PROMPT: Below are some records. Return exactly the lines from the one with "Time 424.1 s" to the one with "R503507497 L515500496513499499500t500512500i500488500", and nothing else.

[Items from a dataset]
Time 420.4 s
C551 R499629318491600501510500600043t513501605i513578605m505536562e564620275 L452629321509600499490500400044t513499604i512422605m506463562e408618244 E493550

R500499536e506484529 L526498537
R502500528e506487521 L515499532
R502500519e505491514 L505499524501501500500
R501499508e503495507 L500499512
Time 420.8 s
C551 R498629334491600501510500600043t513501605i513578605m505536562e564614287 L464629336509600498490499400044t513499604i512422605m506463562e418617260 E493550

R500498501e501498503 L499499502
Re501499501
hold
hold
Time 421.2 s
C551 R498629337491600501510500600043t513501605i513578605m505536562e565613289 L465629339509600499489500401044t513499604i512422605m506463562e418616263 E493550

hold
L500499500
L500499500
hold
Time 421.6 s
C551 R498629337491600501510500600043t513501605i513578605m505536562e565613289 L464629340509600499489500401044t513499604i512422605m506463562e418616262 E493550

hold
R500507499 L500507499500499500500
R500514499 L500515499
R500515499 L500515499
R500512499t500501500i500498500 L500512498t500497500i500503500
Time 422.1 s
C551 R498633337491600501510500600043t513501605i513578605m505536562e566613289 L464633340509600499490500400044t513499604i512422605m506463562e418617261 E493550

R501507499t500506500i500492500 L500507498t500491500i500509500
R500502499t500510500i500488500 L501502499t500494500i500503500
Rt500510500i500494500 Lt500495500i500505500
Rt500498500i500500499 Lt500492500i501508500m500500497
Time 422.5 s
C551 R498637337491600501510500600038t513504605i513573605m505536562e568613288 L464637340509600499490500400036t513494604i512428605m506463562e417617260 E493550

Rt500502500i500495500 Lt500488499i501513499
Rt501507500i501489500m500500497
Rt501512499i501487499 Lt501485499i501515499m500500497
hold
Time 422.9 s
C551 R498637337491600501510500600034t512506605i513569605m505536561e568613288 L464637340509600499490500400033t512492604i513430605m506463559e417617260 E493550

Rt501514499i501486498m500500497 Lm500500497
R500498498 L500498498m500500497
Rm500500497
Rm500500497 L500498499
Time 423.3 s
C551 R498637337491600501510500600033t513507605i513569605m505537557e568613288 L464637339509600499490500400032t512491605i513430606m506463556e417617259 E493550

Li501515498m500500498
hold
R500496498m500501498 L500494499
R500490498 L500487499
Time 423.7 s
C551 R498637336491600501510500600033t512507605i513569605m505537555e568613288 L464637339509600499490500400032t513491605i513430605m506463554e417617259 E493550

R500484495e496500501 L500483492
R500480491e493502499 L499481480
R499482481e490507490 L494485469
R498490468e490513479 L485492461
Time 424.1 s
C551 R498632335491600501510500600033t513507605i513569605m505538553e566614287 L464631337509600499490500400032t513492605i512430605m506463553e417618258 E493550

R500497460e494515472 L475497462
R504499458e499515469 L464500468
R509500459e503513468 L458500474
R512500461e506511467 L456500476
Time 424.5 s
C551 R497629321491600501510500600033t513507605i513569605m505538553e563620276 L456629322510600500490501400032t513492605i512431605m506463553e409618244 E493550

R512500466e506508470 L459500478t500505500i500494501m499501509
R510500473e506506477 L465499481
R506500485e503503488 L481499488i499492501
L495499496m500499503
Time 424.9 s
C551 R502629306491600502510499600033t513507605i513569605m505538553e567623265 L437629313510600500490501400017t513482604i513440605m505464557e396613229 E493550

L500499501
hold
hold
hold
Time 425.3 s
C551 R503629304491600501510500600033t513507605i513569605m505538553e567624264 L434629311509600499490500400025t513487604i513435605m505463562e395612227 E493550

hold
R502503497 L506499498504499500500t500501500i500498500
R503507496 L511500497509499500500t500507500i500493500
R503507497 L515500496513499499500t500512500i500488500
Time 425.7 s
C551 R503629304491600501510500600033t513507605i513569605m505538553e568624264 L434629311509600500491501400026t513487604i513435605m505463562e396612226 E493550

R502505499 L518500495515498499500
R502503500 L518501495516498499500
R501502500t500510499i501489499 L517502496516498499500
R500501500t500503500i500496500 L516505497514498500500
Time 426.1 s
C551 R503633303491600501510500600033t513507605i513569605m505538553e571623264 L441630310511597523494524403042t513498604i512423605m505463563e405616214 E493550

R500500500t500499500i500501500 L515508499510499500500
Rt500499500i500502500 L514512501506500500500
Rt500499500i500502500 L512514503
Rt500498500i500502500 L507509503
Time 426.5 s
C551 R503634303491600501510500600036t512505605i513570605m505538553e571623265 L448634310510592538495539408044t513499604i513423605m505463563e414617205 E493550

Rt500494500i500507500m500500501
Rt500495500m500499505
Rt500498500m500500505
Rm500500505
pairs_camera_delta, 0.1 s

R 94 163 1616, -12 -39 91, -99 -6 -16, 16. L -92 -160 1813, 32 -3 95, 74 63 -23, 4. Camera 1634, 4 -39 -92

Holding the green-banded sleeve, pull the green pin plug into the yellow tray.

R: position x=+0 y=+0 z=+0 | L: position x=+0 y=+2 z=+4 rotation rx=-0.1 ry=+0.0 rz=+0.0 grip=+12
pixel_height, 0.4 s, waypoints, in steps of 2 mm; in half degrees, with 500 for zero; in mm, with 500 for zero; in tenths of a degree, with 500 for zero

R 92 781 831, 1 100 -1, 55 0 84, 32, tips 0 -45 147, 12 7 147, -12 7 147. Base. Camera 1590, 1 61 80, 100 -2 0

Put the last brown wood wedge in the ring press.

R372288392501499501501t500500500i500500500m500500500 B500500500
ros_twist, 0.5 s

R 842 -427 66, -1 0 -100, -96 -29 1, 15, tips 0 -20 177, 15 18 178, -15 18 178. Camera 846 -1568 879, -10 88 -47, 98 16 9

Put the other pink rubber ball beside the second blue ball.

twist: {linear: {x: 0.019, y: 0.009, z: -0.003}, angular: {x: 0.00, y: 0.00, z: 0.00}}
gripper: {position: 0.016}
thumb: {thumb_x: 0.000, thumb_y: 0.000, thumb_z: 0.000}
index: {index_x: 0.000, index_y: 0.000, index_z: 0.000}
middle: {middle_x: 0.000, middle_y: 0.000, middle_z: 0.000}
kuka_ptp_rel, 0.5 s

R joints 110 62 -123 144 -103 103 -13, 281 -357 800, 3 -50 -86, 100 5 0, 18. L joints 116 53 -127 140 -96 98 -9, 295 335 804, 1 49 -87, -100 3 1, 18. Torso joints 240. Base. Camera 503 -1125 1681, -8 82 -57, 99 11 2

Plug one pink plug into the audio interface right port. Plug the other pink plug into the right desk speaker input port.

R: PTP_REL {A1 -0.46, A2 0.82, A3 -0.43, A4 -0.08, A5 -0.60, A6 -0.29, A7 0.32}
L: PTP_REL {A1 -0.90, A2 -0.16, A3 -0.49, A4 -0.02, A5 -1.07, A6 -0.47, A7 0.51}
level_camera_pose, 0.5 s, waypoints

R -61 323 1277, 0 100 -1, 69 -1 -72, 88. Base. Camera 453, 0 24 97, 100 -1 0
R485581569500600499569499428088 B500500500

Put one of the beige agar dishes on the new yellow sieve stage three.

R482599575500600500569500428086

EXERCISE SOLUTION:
Time 424.1 s
C551 R498632335491600501510500600033t513507605i513569605m505538553e566614287 L464631337509600499490500400032t513492605i512430605m506463553e417618258 E493550

R500497460e494515472 L475497462
R504499458e499515469 L464500468
R509500459e503513468 L458500474
R512500461e506511467 L456500476
Time 424.5 s
C551 R497629321491600501510500600033t513507605i513569605m505538553e563620276 L456629322510600500490501400032t513492605i512431605m506463553e409618244 E493550

R512500466e506508470 L459500478t500505500i500494501m499501509
R510500473e506506477 L465499481
R506500485e503503488 L481499488i499492501
L495499496m500499503
Time 424.9 s
C551 R502629306491600502510499600033t513507605i513569605m505538553e567623265 L437629313510600500490501400017t513482604i513440605m505464557e396613229 E493550

L500499501
hold
hold
hold
Time 425.3 s
C551 R503629304491600501510500600033t513507605i513569605m505538553e567624264 L434629311509600499490500400025t513487604i513435605m505463562e395612227 E493550

hold
R502503497 L506499498504499500500t500501500i500498500
R503507496 L511500497509499500500t500507500i500493500
R503507497 L515500496513499499500t500512500i500488500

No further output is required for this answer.